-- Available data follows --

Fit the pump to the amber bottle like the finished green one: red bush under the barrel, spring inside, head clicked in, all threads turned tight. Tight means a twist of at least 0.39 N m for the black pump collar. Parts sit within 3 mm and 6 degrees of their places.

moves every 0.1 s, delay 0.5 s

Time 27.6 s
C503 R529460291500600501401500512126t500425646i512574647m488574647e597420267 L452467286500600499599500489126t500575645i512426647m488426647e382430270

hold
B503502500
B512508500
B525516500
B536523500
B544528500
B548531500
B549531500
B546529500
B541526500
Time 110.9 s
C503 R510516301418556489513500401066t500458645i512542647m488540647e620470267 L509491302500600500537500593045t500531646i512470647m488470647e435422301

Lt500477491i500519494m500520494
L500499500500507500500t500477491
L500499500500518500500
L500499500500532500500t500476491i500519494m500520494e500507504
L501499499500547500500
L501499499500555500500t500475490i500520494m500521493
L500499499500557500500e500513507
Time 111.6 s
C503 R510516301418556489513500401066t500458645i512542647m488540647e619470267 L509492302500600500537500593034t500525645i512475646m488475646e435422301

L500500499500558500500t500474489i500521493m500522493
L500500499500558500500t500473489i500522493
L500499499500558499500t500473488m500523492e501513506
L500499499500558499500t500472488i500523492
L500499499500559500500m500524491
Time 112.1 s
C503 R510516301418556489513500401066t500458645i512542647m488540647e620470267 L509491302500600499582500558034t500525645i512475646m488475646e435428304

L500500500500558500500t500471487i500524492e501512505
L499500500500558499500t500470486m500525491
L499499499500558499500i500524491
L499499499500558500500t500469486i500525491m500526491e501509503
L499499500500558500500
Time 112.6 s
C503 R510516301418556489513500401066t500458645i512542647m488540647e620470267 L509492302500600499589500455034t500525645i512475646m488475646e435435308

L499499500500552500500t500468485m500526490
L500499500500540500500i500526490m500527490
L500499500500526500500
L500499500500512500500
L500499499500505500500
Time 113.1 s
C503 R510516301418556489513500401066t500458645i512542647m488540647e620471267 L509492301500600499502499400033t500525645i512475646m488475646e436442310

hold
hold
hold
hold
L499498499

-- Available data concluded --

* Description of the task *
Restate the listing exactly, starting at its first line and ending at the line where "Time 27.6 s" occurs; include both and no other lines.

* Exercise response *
Fit the pump to the amber bottle like the finished green one: red bush under the barrel, spring inside, head clicked in, all threads turned tight. Tight means a twist of at least 0.39 N m for the black pump collar. Parts sit within 3 mm and 6 degrees of their places.

moves every 0.1 s, delay 0.5 s

Time 27.6 s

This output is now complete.